Friday, April 29, 1988
H and I have been fantasizing about starting a newspaper. The New York Times is pompous and badly laid out. Have a huge hankering to burst into Si with an amazing newspaper dummy and force and beg him to back it. The New York Independent! We have both been in a heart-racing mood, perhaps because it’s spring, dying to give birth to some red-hot journalism.

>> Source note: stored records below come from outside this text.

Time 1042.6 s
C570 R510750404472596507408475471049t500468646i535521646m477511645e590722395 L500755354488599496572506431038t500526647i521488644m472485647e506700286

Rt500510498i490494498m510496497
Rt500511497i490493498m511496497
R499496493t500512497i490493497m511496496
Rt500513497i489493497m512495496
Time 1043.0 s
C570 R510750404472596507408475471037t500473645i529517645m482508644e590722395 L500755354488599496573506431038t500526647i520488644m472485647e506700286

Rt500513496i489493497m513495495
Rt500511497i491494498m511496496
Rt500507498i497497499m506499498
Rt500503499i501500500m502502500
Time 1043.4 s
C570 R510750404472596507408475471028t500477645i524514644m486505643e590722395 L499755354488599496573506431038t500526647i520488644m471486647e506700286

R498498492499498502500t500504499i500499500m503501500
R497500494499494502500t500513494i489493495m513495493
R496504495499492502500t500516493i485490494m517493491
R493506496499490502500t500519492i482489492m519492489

Meanwhile we had the British theater producer Robert Fox and his wife, Natasha Richardson, over for dinner at the apartment. They are here for the opening of Chess on Broadway. A sulfurous row broke out between the playwright Peter Shaffer and the producer Joe Papp, who’s producing a raft of celebrity Shakespeares. (The last was Julius Caesar, with Al Pacino as Mark Antony.) Papp started banging on about his totally fresh viewpoint, and how he’s de-mothballing Shakespeare for Americans. Shaffer, a hilariously waspish old queen, listened to this in silence for about twenty minutes and then could take it no more. His fury erupted when Papp did a caricatural English rendition of Macbeth’s “She should have died hereafter.”
“Hold it right there!” erupted Shaffer. “Just hold it! I have been listening and suffering to your preposterous bullshit for the last half hour. You’ve clearly never been to a production at the RSC or the National. Didn’t you ever see David Warner’s Henry IV? Jonathan Pryce’s Hamlet? Gielgud’s second Hamlet?”